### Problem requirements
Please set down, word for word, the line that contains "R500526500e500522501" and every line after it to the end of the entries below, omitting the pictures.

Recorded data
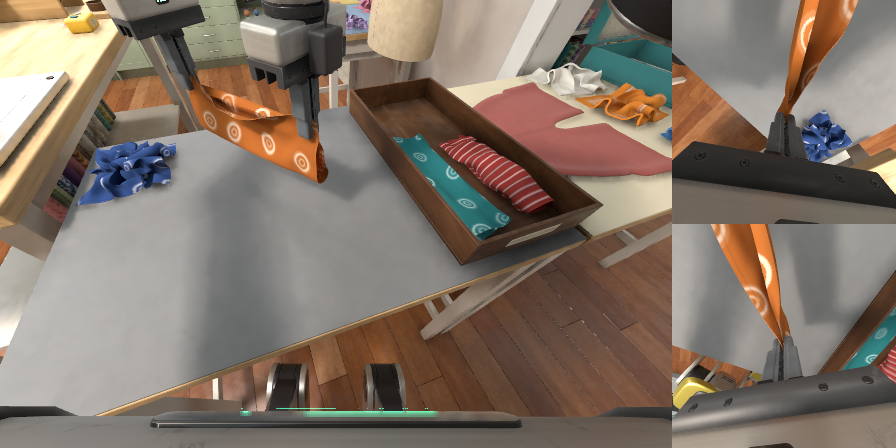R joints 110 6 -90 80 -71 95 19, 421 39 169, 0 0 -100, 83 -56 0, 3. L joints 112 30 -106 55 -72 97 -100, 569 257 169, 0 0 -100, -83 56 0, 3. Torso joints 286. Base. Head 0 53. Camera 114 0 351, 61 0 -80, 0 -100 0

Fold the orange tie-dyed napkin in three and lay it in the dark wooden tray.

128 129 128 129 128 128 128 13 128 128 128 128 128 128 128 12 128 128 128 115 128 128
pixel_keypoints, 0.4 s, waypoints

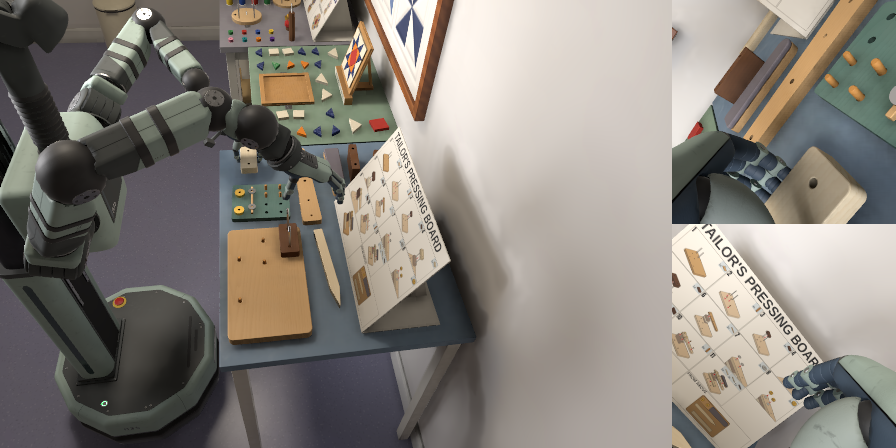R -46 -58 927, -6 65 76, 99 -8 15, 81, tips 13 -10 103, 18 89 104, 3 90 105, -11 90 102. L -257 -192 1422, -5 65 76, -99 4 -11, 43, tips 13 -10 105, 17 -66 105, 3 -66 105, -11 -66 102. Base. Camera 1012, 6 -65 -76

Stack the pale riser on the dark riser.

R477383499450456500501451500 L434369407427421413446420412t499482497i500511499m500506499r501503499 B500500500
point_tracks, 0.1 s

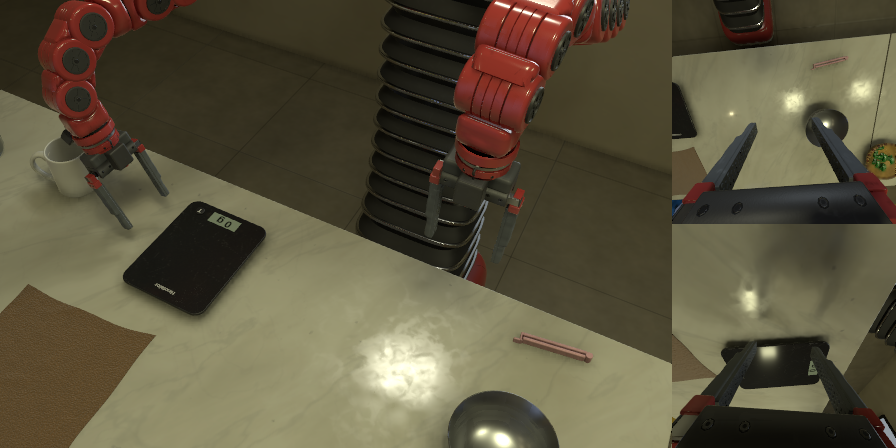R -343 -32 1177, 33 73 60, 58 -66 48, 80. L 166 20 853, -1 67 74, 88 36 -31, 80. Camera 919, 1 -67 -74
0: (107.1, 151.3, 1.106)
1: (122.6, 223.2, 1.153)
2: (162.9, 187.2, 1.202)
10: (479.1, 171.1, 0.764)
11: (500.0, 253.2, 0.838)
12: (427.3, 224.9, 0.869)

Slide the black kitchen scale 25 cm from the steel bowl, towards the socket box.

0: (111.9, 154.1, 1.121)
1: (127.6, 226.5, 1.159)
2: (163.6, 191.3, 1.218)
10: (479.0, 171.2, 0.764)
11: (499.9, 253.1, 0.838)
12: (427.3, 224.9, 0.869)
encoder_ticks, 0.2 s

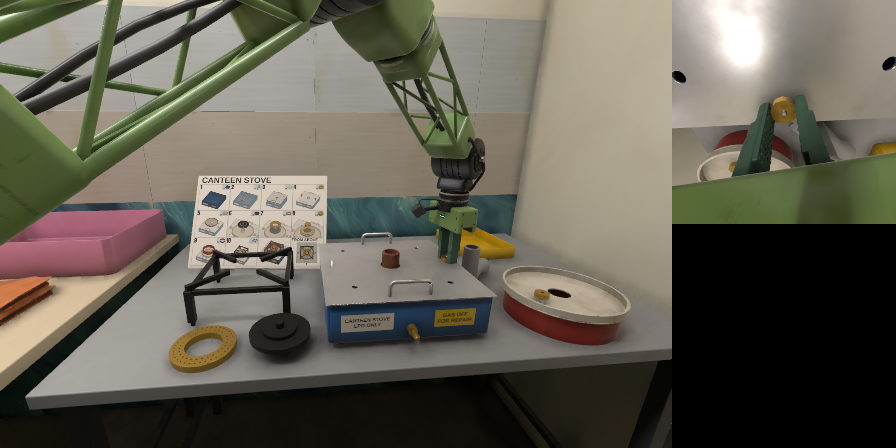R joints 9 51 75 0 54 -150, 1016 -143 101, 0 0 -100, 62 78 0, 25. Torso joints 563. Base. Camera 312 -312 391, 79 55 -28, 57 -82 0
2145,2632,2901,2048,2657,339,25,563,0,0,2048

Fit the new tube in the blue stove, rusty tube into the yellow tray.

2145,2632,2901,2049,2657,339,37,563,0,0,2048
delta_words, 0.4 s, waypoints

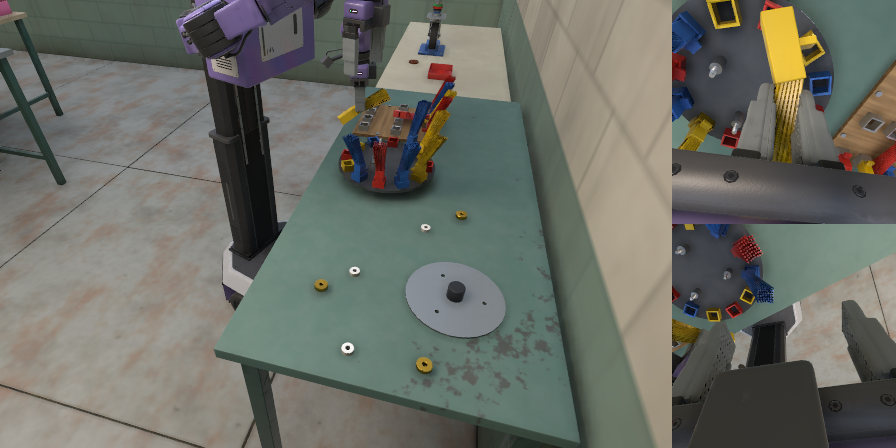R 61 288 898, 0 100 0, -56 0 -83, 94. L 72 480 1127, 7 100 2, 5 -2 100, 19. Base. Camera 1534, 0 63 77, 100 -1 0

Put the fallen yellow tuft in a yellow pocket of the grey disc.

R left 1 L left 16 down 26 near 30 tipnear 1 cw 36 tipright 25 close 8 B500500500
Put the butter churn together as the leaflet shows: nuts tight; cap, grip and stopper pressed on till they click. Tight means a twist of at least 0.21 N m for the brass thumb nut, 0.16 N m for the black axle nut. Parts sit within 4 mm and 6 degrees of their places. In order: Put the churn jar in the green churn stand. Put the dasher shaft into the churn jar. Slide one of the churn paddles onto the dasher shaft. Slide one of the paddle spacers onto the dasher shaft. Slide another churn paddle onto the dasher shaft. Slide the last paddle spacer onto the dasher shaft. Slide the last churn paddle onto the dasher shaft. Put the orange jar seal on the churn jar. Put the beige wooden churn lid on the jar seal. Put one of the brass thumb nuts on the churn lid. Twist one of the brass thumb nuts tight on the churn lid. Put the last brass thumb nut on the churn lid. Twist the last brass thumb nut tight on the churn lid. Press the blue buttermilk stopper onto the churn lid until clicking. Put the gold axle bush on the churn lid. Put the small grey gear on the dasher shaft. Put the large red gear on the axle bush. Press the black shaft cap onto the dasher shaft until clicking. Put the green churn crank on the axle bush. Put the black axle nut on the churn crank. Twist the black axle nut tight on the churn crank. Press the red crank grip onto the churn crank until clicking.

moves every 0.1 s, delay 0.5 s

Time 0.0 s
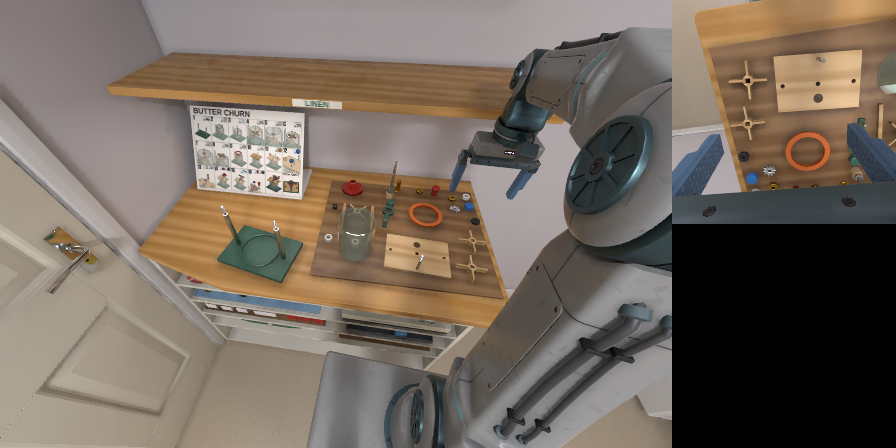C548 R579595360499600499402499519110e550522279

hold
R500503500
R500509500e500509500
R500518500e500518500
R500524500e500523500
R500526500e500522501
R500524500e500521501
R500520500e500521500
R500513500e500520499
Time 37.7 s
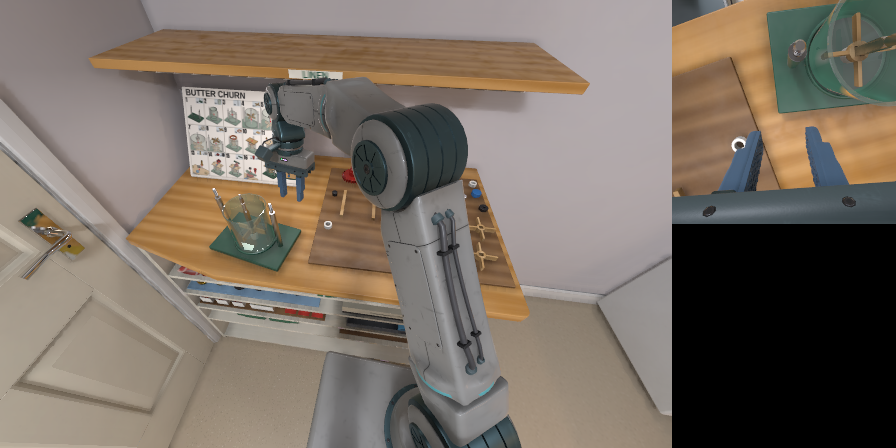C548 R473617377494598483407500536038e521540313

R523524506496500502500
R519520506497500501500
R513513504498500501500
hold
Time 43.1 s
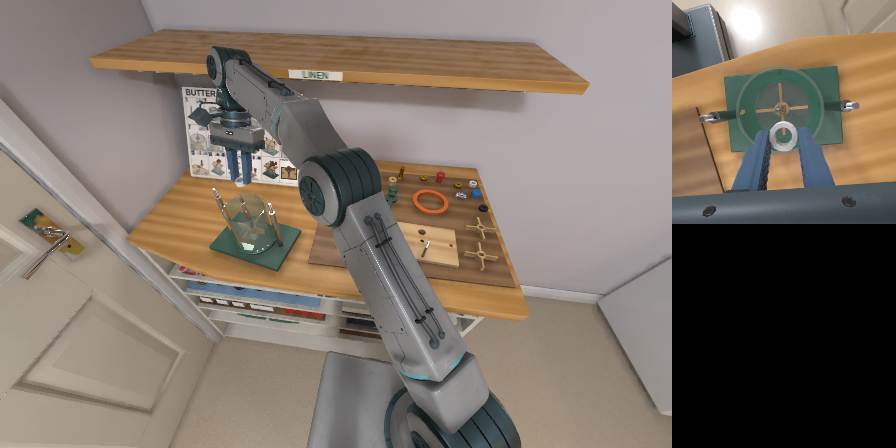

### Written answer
R500526500e500522501
R500524500e500521501
R500520500e500521500
R500513500e500520499
Time 37.7 s
C548 R473617377494598483407500536038e521540313

R523524506496500502500
R519520506497500501500
R513513504498500501500
hold
Time 43.1 s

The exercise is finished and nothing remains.